Hartford — Family members of two men seriously injured in an explosion are raising money to help handle the expense of their medical treatment in Boston.

Mark Kidder and Chris Macedo received second- and third-degree burns on Tuesday while using a blowtorch to remove the gas tank of a 1970s Chevrolet Camaro, and have received skin grafts at Massachusetts General Hospital, according to Kidder’s daughter, Ashlyn Moore.

The men are responding well, Moore said, but to defray mounting expenses from treatment and lodging for family members, she opened a campaign on the online fundraising website GoFundMe.

“He’s going to be down there for God knows how long,” Moore said of her father. “(My relatives) have enough to worry about with my dad; I don’t want them to worry about, ‘How are we going to stay down here, how are we going to pay for this?’ ”
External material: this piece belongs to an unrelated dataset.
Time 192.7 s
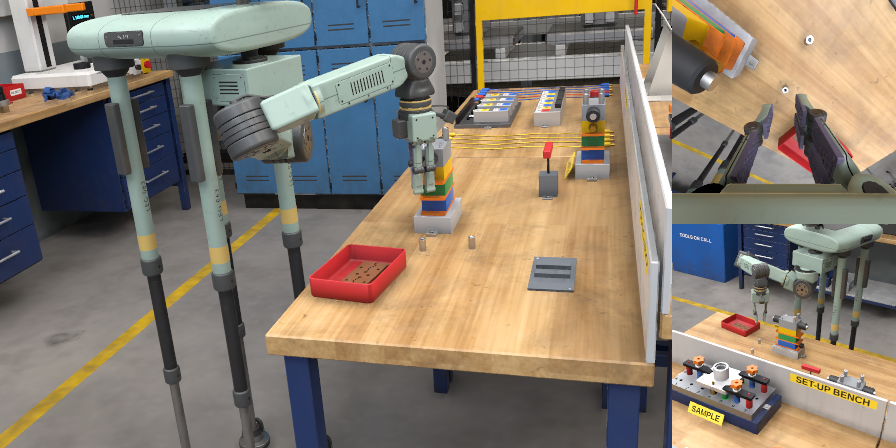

Kidder, who turns 52 on Tuesday, is an employee at the West Lebanon post office, his daughter said, and once worked at Kidder Automotive. Macedo, who is in his 20s, had just started work on the day of the explosion.

So far, Moore, who works at Dartmouth-Hitchcock Medical Center, has raised $610 toward a $5,000 goal. She said a second fundraiser also was in progress, this one launched by Macedo’s girlfriend.

Emergency workers on Tuesday responded around 4:30 p.m. to reports of an explosion at a garage on Old River Road in White River Junction.

Charles Gordon, who owns the building, was there when the explosion occurred. A close friend of Kidder’s, Gordon was watching him and Macedo work on a car that a Canadian collector had sent them for refurbishment.

The tool that the men normally would use to remove the gas tank was broken, Moore said, so, assuming there would be no fuel in the decades-old, unused vehicle, they used a torch to cut the tank’s strap.

The result was a fireball.

“To be honest, it was such a shock,” Gordon said. “It was like, boom, and my friend’s on fire. I was trying to grab something, and they were running.”

Kidder jumped in a pool of water. Gordon jumped on Macedo, smothered the flames with his body — “I couldn’t find nothing else,” he said — and then started spraying the men with a hose.

Another man arrived on the scene soon after to take over the hose while Gordon went to call emergency services. After some hangups with dispatchers — Gordon said he was routed to officials in New Hampshire and Burlington who were unable to understand him in his panic — someone else drove to the nearby fire department for help.

Paramedics took Gordon, Kidder and Macedo to Dartmouth-Hitchcock. From there, Kidder and Macedo went on to Boston, and Gordon, who had minor injuries, was sent home.

Gordon had been shielded from the blast by Macedo, Moore said, and suffered smoke inhalation and abrasions. Kidder, by contrast, received burns on his arms, hands and across the front of his body.

On Friday, Gordon said his health was as “good as could be expected.”

“All the excitement of everything that was going on took its toll,” he said, “but nothing compared to what happened to my guys.”

In the wake of this incident, Scott Cooney, Hartford’s interim fire chief, advised residents to take every possible precaution while working on cars to avoid igniting flammable materials.

“I think our take-home message from events such as this would be to exercise extreme caution when using flammable torches or cutting equipment, whether it be grinding or cutting, anywhere near gasoline,” he said.

To ensure a gas tank is empty, Cooney said, he might go so far as to disassemble it with manual tools instead of using a cutter — or even fill the tank with water first.

Moore and her mother have been making visits to Kidder in Boston, and they say his treatment is progressing well, although doctors can’t yet predict how long it will take.

“He’s doing OK,” she said. “They have his bandages off of his arms so the skin grafts can get some air and acclimate.”

As the men recover, Gordon and Moore asked friends and residents to send their support.

“We need lots of good thoughts,” Moore said.